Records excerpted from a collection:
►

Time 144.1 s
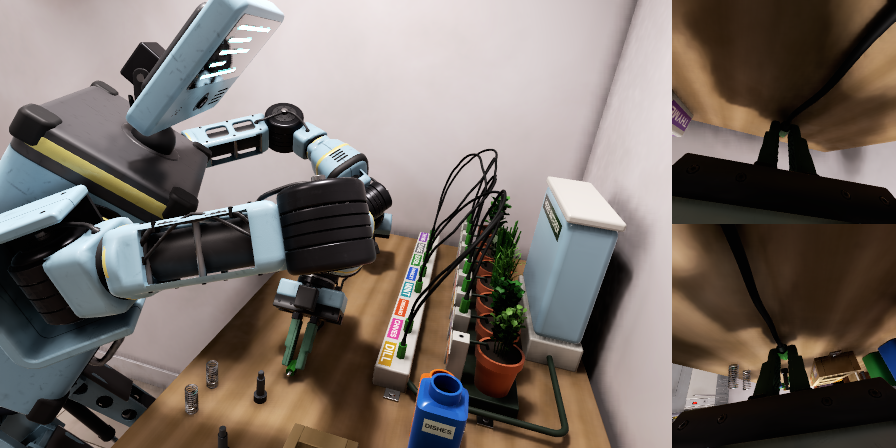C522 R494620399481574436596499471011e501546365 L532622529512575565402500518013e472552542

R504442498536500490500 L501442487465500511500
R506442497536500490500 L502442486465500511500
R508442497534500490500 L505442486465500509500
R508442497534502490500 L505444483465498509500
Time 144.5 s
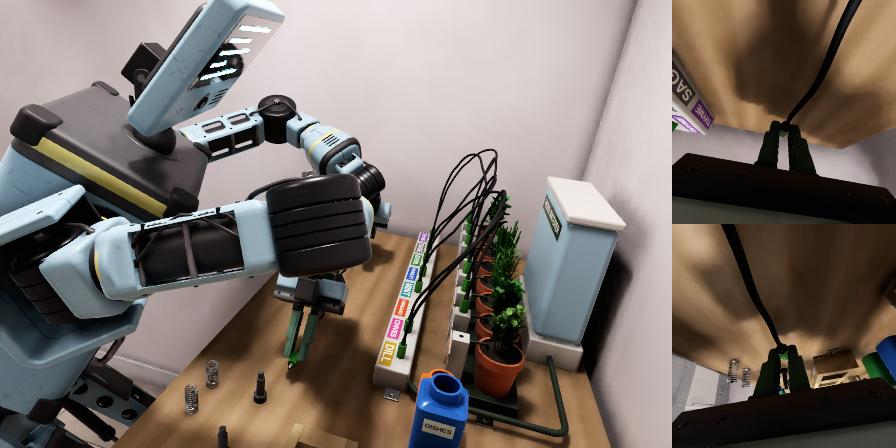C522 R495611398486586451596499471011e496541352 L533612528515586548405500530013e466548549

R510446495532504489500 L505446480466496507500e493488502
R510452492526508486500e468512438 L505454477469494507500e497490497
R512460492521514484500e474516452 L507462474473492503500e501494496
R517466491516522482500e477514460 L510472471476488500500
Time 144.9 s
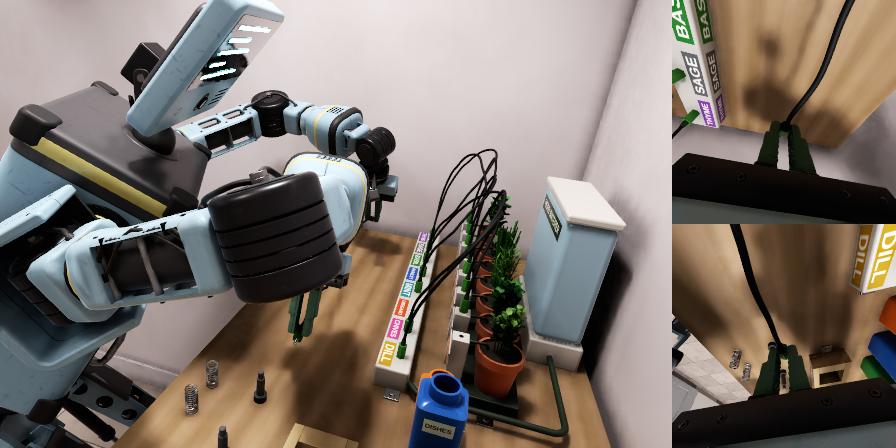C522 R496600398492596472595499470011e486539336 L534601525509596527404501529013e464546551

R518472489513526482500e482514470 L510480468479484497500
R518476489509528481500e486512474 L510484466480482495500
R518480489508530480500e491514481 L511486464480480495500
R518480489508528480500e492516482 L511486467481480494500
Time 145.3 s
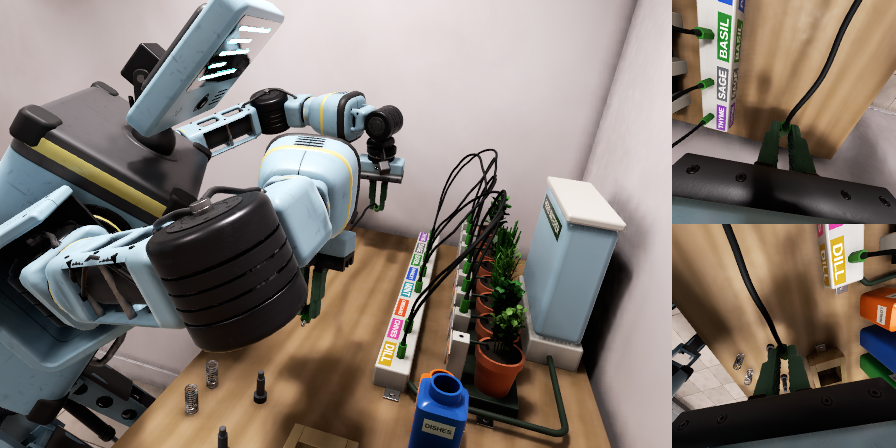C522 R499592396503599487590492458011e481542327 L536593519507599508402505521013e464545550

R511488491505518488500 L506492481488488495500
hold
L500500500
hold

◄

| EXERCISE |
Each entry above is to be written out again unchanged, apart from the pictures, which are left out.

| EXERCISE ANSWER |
Time 144.1 s
C522 R494620399481574436596499471011e501546365 L532622529512575565402500518013e472552542

R504442498536500490500 L501442487465500511500
R506442497536500490500 L502442486465500511500
R508442497534500490500 L505442486465500509500
R508442497534502490500 L505444483465498509500
Time 144.5 s
C522 R495611398486586451596499471011e496541352 L533612528515586548405500530013e466548549

R510446495532504489500 L505446480466496507500e493488502
R510452492526508486500e468512438 L505454477469494507500e497490497
R512460492521514484500e474516452 L507462474473492503500e501494496
R517466491516522482500e477514460 L510472471476488500500
Time 144.9 s
C522 R496600398492596472595499470011e486539336 L534601525509596527404501529013e464546551

R518472489513526482500e482514470 L510480468479484497500
R518476489509528481500e486512474 L510484466480482495500
R518480489508530480500e491514481 L511486464480480495500
R518480489508528480500e492516482 L511486467481480494500
Time 145.3 s
C522 R499592396503599487590492458011e481542327 L536593519507599508402505521013e464545550

R511488491505518488500 L506492481488488495500
hold
L500500500
hold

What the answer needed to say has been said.